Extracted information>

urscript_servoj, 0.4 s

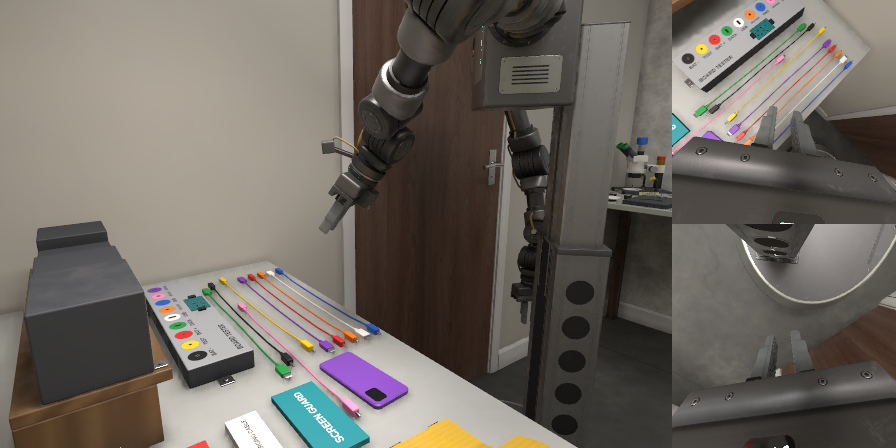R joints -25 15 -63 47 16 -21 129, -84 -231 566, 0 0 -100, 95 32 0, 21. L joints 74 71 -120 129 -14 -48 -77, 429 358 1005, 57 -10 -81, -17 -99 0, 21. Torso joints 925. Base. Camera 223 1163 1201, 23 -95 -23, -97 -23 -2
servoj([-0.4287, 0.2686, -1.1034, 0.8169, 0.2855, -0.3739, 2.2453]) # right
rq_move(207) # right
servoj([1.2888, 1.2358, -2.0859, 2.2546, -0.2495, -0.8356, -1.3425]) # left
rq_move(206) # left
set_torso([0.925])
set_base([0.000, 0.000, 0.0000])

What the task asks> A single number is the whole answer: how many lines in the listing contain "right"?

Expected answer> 2